Hmmm… “Exact mid-P” doesn’t sound so great to me either. Perhaps this could all be put into some decision-theoretic framework?

21 thoughts on “The Wald method has been the subject of extensive criticism by statisticians for exaggerating results”

  1. More than just a bad quadratic approximation going on here – and it has to be the simplest problem in statistics – _only_ a single unknown parameter and a random sample!

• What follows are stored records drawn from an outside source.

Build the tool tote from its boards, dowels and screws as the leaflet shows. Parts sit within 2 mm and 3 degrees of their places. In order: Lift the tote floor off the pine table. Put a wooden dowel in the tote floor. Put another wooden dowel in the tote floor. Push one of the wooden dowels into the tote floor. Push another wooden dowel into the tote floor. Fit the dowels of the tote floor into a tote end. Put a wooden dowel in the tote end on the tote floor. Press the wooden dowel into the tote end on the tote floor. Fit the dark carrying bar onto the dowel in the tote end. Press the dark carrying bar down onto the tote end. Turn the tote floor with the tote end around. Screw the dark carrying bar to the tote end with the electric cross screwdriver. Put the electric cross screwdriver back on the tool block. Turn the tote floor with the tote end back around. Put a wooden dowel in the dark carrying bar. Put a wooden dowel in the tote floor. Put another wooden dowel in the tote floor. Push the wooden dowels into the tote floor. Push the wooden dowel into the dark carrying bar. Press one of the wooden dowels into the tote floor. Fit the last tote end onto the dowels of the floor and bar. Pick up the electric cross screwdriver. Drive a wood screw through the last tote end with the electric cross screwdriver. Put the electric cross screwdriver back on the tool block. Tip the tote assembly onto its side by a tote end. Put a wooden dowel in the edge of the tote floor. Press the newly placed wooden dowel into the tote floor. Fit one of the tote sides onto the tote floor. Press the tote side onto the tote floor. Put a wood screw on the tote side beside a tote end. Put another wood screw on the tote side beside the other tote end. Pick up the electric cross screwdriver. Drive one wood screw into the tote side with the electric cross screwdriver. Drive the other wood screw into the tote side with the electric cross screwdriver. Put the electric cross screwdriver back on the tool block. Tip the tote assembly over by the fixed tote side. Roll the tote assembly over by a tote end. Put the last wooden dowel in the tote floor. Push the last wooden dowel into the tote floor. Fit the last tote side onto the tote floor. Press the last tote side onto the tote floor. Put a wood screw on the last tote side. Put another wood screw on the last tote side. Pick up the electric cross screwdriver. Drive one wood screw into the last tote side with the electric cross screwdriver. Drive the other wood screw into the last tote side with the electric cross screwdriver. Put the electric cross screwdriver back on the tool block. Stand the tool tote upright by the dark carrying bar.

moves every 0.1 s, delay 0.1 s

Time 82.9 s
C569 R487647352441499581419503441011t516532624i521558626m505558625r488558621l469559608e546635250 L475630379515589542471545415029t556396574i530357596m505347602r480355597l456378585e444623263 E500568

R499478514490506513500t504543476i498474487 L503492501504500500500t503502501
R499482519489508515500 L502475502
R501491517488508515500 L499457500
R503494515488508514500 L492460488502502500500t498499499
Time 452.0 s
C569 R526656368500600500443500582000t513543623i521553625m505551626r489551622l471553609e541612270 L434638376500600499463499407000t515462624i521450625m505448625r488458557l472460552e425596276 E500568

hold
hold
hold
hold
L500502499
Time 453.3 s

    Real nice paper and R code from Micheal Fay on this simplest problem in statistics at http://journal.r-project.org/archive/2010-1/RJour

    As for mid-p type adjustments, I spent a lot of time discussing this with Clinical researchers in the 1990,s. As mid-p breaks the rejection regions where the likelihood is constant – they are equivalent to post-randomized tests. That is based on the data, now flip a coin if tails less than .95 if heads greater than .95.

    When they grasped this – they decided it was fine. You need _rules_ and although this randomization is arbitray – its beyond the control of the investigator. (In particular the technique we were looking at, this randomization was based on early versus late trends in the data and assuming there was no trend – that made it random).

    K?

  2. I'm always curious about how much referees check the numbers in published journal articles. It'd seem to be impossible to check all the tests, especially if there is not a protocol to supply all the underlying data. And if the referees had to check everything, it'd be like re-doing the entire analyses. But if that means we give up on checking, then it would be extremely easy for anyone to fake results. Perhaps someone should do a random sample of studies to figure out how prevalent false reporting of p-values is in the literature.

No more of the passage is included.